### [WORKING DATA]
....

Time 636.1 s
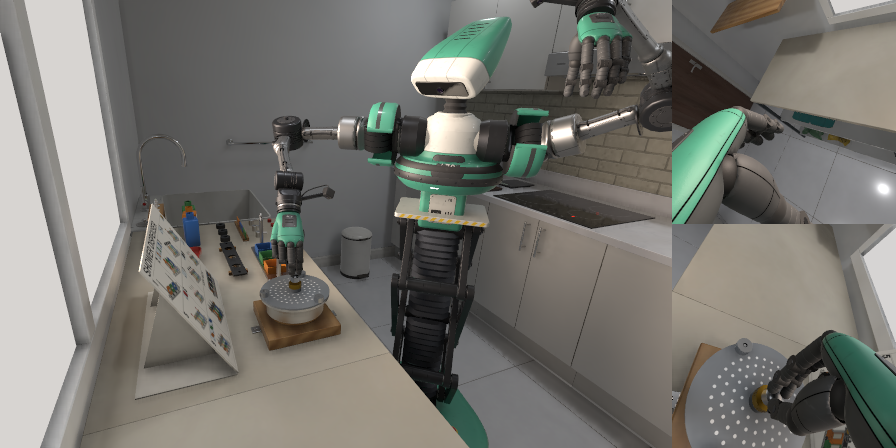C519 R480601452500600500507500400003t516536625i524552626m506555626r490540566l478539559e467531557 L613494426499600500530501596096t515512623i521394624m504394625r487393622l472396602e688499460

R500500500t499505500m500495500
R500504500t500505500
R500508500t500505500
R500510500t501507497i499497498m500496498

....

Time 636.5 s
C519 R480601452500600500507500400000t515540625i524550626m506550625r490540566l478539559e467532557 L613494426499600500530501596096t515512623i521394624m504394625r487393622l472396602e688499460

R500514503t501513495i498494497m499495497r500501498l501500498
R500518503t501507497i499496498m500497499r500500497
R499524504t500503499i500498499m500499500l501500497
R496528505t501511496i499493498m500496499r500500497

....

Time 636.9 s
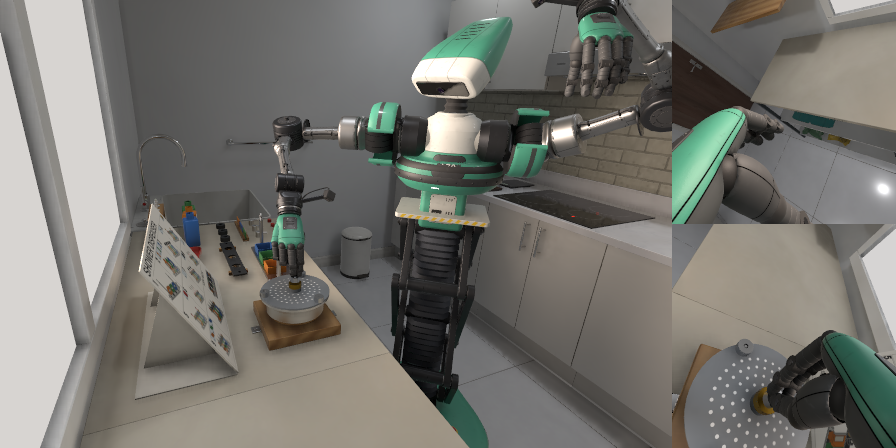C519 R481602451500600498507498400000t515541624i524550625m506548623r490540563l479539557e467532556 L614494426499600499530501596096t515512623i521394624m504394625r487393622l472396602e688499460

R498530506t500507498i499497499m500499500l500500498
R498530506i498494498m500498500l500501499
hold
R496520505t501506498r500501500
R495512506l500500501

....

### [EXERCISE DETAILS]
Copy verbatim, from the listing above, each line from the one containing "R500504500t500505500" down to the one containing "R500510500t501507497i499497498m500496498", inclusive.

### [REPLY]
R500504500t500505500
R500508500t500505500
R500510500t501507497i499497498m500496498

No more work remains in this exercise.